= Tarmoola Station =

Pastoral lease in Western Australia

Tarmoola or Tarmoola Station is a pastoral lease that operates as a cattle station located about 25 km north west of Leonora and 100 km south of Leinster in the Goldfields–Esperance region of Western Australia. The western boundary of Tarmoola adjoins Sturt Meadows Station.

The property was established on land that was previously owned by the Leonora Pastoral Company but had remained largely undeveloped. Reuben McBride inspected the area and took up a lease over approximately 500000 acre in 1923. Together with W. G. Hawkes, McBride formed the Tarmoola Pastoral Company in 1924 and embarked on an improvement program. Shortly afterwards some 240000 acre was fenced and several bores had been sunk.

The property encompassed an area of approximately 600000 acre in 1925. The area had just come out of drought conditions and was being stocked with sheep.

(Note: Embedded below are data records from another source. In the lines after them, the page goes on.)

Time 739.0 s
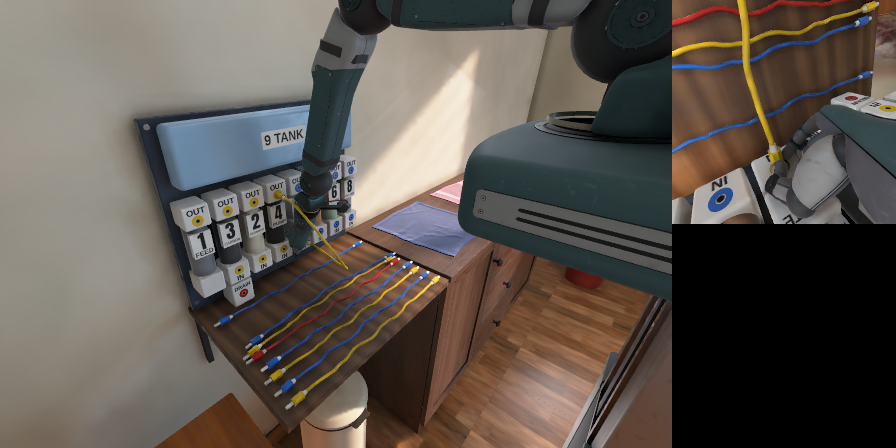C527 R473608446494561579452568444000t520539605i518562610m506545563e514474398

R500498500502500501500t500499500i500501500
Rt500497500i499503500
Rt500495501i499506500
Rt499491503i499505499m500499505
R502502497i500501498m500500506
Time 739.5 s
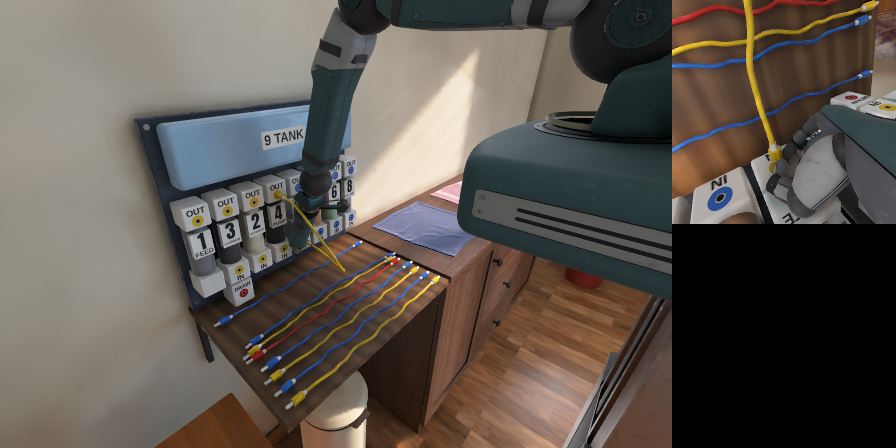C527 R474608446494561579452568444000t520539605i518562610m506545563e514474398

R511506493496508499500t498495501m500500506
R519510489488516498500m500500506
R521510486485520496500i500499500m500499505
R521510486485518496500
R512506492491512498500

A consignment of 3,300, worth £10,000 was delivered from South Australia.

The area suffered a four-year drought that ended in 1947 with Tarmoola recording 1 in of rain in a single day.

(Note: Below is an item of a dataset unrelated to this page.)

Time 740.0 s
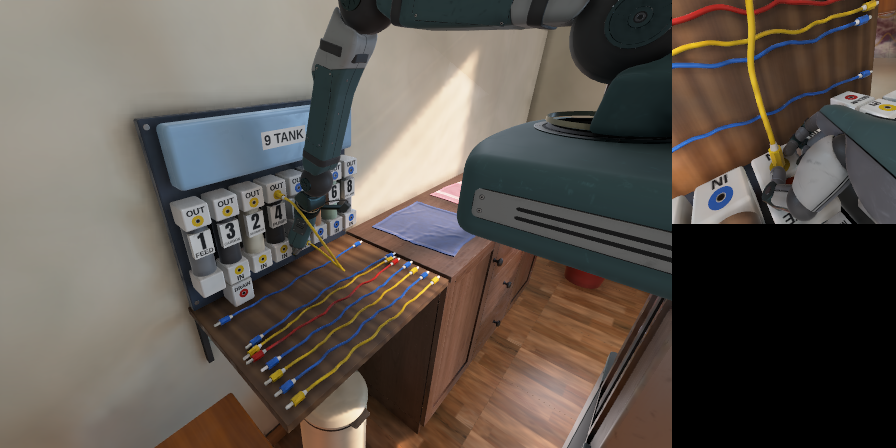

In 1950 the property was acquired by J. G. Money, who also owned Weebo and Willara stations along with large dairy properties. McBride remained on Tarmoola as manager but retired and left the area later the same year.

In 2014 the owner of the property was the Saint Barbara mining company. The property was destocked in 2014 and was suffering from an infestation of coral cactus. The cactus had spread from a few plants that were discarded at the tip to a core area of 3 ha with isolated clumps spread over an area of 66 km2.